Moeizame herdenking Kristallnacht
Eensgezind tegen antisemitisme. Dat wilde de Duitse Bondsdag zijn naar aanleiding van de 70e verjaring van de pogroms in Duitsland tegen de Joden op 9 november 1938. Maar voor de Duitse christendemocraten hield de eensgezindheid bij de Linkspartij op. Een truc bij de stemming over een antisemitismeresolutie voorkomt het schaamrood op de kaken voor de Bondsdag.

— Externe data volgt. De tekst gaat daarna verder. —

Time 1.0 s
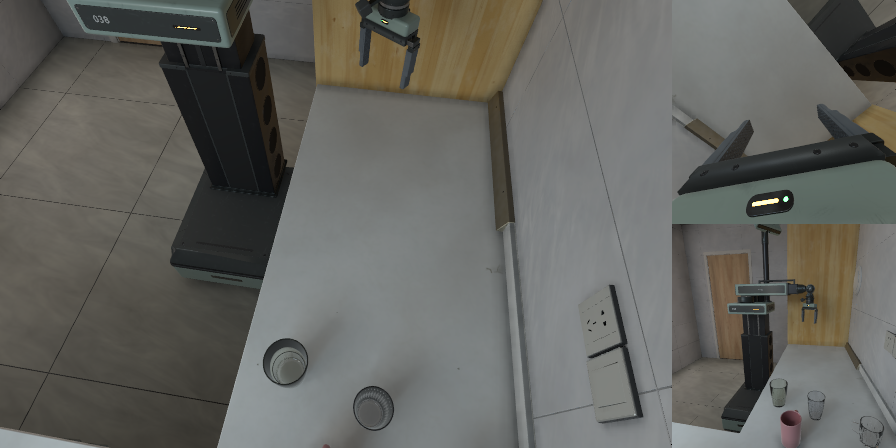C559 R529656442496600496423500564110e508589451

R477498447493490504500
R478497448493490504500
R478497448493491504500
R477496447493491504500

Een jaar lang hadden parlementariërs eraan gewerkt: een gemeenschappelijke motie van alle Bondsdagpartijen tegen het nog altijd presente antisemitisme. Ruim duizend strafdaden met antisemitische achtergrond telde de nationale recherche al dit jaar. En gemiddeld één keer per week vernielen of besmeuren rechts-extremisten wel ergens een Joodse begraafplaats. Dit laatste gegeven vormde de aanzet tot het partijoverstijgende initiatief van het Duitse parlement.Kort voor de behandeling in de Bondsdag staken enkele experts binnen de CDU/CSU echter een stokje voor de gezamenlijke actie. „Met deze linkse partijen kan men het antisemitisme niet geloofwaardig samen bestrijden”, meende woordvoerster binnenlandse zaken Kristina Köhler.

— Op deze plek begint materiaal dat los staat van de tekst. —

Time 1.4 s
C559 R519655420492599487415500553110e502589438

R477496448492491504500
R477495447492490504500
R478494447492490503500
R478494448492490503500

Binnen de unie is men van mening dat de Linkspartij zich niet afdoende van de antisemitische staatspolitiek van de DDR heeft gedistantieerd. Het is de christendemocraten vooral een doorn in het oog dat enkele Bondsdagleden van de Linkspartij openlijk sympathiseren met Hamas en Hezbollah, extremistische groeperingen die het bestaansrecht van Israël ontkennen.
Desondanks hekelde de Centrale Joodse Raad bij monde van secretaris-generaal Stephan Kramer de wispelturigheid van de christendemocraten. „De CDU heeft zo haar eigen problemen als het om antisemitisme gaat. Ze speelt nu de onschuld.”
Dat er binnen de Linkspartij een antizionistische vleugel is die soms in antisemitisme omslaat, weet ook Kramer maar al te goed. „Maar we hebben goede contacten met politici op alle niveaus binnen de partij. Juist die welwillenden laat je op deze manier in de kou staan.”
Uiteindelijk bleef de Bondsdag een blamage bespaard. In een aanvullende motie verheugt de Duitse Bondsdag zich op de herleving van het Joodse culturele leven in Duitsland, maar constateert ook dat het antisemitisme toeneemt, met name de islamitisch gemotiveerde. Hij eist van de regering onder andere meer aandacht in het onderwijs voor Jodendom en voor de uitbouw van Joodse academische en culturele instellingen.
De meesten zijn vooral opgelucht dat de resolutie het vóór 9 november gered heeft. Elf Linkspartijleden onthielden zich openlijk, een onafhankelijke, een voormalig CDU-fractielid, stemde tegen.
De symbolische waarde van de resolutie is voor Kramer van de Joodse Raad wel verbleekt: „De resolutie is gered, maar de coalitie der democraten, waar de Linkspartij wat mij betreft nog net bij hoort, is geschonden. Dat speelt antisemitisme bij rechts- én links-extremen in de hand.”